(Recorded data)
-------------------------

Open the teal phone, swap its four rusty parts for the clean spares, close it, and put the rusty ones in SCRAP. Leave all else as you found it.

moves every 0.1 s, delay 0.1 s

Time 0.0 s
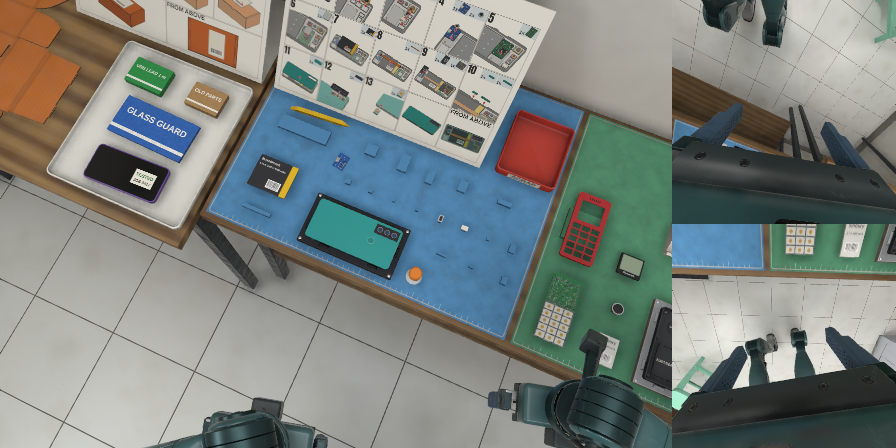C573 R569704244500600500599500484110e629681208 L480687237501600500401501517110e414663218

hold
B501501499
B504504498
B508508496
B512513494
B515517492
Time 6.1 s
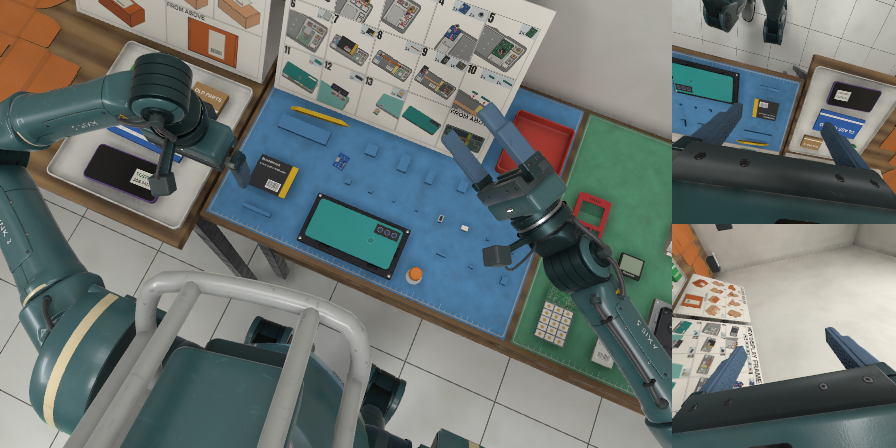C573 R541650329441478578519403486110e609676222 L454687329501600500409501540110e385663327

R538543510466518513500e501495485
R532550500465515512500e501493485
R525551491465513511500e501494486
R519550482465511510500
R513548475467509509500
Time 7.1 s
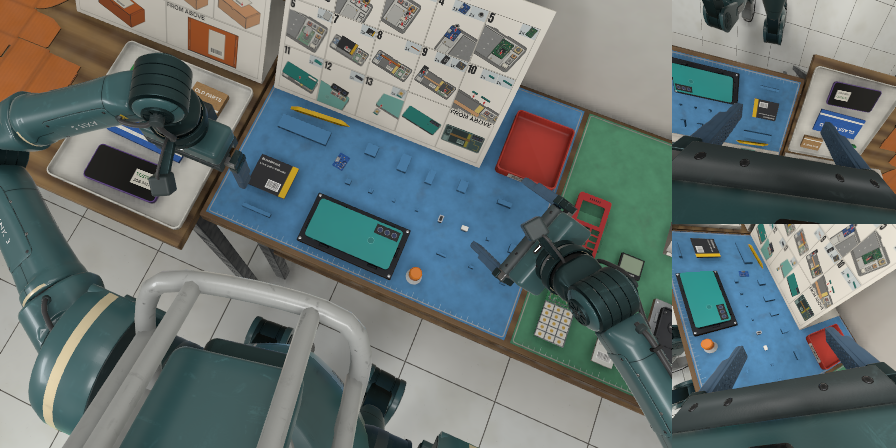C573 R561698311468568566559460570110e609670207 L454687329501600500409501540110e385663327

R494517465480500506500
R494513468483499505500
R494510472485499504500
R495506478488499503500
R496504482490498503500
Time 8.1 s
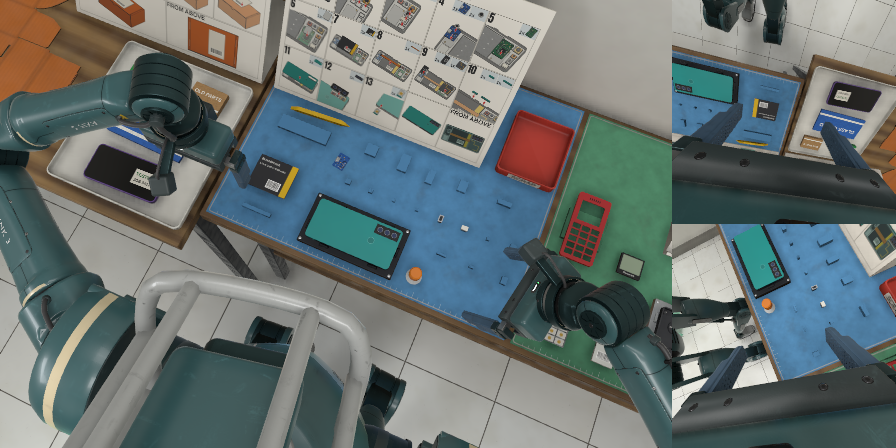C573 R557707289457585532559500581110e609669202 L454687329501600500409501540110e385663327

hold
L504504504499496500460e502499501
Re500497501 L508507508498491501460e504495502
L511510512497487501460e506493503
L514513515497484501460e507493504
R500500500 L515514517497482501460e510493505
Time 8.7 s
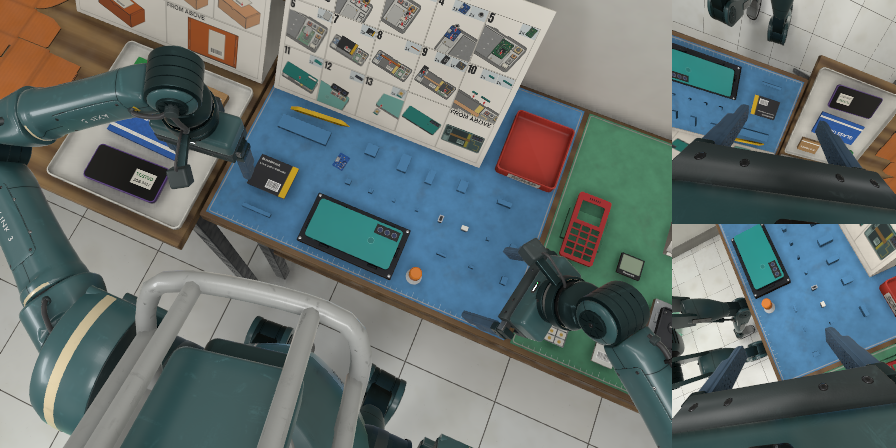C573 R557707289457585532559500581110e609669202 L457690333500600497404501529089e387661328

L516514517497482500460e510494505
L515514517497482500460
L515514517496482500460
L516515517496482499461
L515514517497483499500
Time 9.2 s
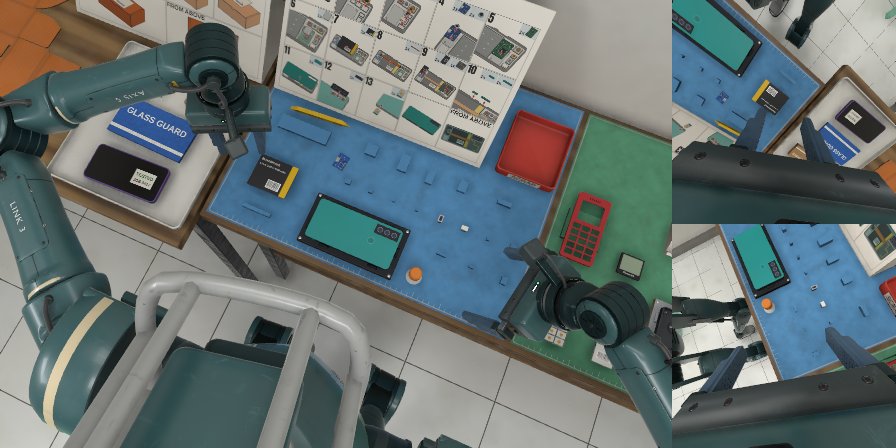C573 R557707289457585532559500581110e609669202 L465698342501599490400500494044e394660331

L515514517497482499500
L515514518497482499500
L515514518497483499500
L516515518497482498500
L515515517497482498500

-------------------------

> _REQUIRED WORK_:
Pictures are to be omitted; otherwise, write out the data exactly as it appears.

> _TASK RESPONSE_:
Open the teal phone, swap its four rusty parts for the clean spares, close it, and put the rusty ones in SCRAP. Leave all else as you found it.

moves every 0.1 s, delay 0.1 s

Time 0.0 s
C573 R569704244500600500599500484110e629681208 L480687237501600500401501517110e414663218

hold
B501501499
B504504498
B508508496
B512513494
B515517492
Time 6.1 s
C573 R541650329441478578519403486110e609676222 L454687329501600500409501540110e385663327

R538543510466518513500e501495485
R532550500465515512500e501493485
R525551491465513511500e501494486
R519550482465511510500
R513548475467509509500
Time 7.1 s
C573 R561698311468568566559460570110e609670207 L454687329501600500409501540110e385663327

R494517465480500506500
R494513468483499505500
R494510472485499504500
R495506478488499503500
R496504482490498503500
Time 8.1 s
C573 R557707289457585532559500581110e609669202 L454687329501600500409501540110e385663327

hold
L504504504499496500460e502499501
Re500497501 L508507508498491501460e504495502
L511510512497487501460e506493503
L514513515497484501460e507493504
R500500500 L515514517497482501460e510493505
Time 8.7 s
C573 R557707289457585532559500581110e609669202 L457690333500600497404501529089e387661328

L516514517497482500460e510494505
L515514517497482500460
L515514517496482500460
L516515517496482499461
L515514517497483499500
Time 9.2 s
C573 R557707289457585532559500581110e609669202 L465698342501599490400500494044e394660331

L515514517497482499500
L515514518497482499500
L515514518497483499500
L516515518497482498500
L515515517497482498500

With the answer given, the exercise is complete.